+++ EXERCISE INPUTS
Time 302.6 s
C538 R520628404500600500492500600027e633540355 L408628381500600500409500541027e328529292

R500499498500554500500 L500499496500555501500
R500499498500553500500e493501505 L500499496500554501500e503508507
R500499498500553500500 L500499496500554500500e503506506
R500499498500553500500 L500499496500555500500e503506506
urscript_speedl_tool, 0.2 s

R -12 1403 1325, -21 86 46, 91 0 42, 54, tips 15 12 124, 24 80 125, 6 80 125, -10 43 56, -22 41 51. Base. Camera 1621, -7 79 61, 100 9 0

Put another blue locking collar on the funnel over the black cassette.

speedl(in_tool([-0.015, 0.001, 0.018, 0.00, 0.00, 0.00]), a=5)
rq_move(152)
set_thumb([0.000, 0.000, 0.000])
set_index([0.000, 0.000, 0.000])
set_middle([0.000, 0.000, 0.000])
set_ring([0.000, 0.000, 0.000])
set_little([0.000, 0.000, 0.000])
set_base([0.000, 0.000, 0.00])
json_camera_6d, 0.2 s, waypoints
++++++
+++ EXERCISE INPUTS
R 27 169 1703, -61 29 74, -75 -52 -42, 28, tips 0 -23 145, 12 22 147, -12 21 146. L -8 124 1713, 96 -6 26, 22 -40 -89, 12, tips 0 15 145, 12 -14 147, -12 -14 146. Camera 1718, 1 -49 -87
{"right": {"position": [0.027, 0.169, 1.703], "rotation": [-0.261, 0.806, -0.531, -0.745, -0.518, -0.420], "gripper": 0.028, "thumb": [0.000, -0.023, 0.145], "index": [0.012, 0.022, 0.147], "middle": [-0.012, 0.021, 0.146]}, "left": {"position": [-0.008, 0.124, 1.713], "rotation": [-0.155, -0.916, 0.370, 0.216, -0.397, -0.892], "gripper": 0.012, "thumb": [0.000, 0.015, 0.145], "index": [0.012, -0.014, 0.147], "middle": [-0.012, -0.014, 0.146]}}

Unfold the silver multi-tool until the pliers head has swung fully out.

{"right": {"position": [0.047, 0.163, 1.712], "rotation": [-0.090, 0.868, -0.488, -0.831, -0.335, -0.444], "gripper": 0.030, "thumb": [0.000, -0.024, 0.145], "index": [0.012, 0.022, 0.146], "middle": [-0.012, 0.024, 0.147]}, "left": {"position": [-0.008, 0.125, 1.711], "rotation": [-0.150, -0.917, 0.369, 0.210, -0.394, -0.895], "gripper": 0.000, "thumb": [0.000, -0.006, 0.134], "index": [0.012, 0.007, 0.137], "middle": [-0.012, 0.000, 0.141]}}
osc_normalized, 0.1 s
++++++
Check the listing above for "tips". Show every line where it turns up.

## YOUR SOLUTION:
R -12 1403 1325, -21 86 46, 91 0 42, 54, tips 15 12 124, 24 80 125, 6 80 125, -10 43 56, -22 41 51. Base. Camera 1621, -7 79 61, 100 9 0
R 27 169 1703, -61 29 74, -75 -52 -42, 28, tips 0 -23 145, 12 22 147, -12 21 146. L -8 124 1713, 96 -6 26, 22 -40 -89, 12, tips 0 15 145, 12 -14 147, -12 -14 146. Camera 1718, 1 -49 -87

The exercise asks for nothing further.